The increasingly bitter dispute between China and Japan over islands most Americans have never heard off is hard to understand from our distant shores. Why so much frothing rage, especially on the streets of Chinese cities? Yes, the government is fanning some of it as part of a propaganda war. But step back and consider how we might feel if Japan had invaded the United States and savaged it in a brutal occupation. Seven decades can’t wash away the resentment in China, even though victims who endured  the cruelty of Japanese soldiers have passed into memory or soon will.

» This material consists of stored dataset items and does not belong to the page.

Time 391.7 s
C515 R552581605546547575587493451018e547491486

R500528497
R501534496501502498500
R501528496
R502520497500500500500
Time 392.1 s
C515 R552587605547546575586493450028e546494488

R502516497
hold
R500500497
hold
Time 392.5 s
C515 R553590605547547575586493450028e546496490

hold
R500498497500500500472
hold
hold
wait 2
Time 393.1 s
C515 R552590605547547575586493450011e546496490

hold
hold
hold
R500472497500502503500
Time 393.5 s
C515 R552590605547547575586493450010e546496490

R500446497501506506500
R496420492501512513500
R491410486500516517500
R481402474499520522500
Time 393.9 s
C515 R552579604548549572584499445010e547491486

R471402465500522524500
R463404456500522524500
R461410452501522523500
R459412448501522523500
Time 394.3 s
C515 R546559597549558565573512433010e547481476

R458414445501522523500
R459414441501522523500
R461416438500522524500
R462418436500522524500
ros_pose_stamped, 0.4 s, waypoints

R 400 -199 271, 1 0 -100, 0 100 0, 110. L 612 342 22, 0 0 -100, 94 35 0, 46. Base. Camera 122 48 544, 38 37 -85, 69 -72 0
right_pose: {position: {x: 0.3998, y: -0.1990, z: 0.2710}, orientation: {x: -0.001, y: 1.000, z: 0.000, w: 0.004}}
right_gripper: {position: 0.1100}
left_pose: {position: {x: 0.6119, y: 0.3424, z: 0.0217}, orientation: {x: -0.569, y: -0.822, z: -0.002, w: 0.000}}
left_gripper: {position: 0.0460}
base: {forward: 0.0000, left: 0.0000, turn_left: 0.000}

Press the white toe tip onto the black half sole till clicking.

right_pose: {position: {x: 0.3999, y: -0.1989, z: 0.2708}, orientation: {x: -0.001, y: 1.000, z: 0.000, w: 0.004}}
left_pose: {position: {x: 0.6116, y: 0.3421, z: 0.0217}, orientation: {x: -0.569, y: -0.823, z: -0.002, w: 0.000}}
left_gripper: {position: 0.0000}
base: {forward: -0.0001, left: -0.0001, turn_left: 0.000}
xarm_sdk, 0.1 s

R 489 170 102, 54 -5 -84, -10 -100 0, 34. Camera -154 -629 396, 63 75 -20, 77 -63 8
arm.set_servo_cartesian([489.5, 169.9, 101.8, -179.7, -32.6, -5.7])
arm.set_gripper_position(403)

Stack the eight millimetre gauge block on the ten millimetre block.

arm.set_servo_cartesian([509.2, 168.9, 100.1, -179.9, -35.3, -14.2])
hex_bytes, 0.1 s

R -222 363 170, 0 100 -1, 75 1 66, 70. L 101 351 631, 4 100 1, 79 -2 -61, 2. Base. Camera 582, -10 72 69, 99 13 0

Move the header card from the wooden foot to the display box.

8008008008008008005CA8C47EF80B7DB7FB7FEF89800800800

One victim, my deceased Chinese father-in-law, never appeared to hold  a grudge against the Japanese. Perhaps he had mellowed by the time I knew him. News of the island dispute reminded me of what he disclosed one evening during an exquisite meal he had cooked. Calm and almost serene, he recalled life as a boy of eight in Hong Kong struggling to care for his mother and siblings during the occupation. Bodies littered the streets. Food was more than scarce. “I ate grass,” he said, his voice dispassionate as if describing someone else. He ate grass to stay alive and stretch the few rations the family found. It’s no wonder he became a chef, and one who spun magic in every dish.

So when I see images of seething faces in Beijing and elsewhere in China, I picture my father-in-law as a child plucking blades of grass for his next meal and as an adult unburdened by hate I surely could have never shed.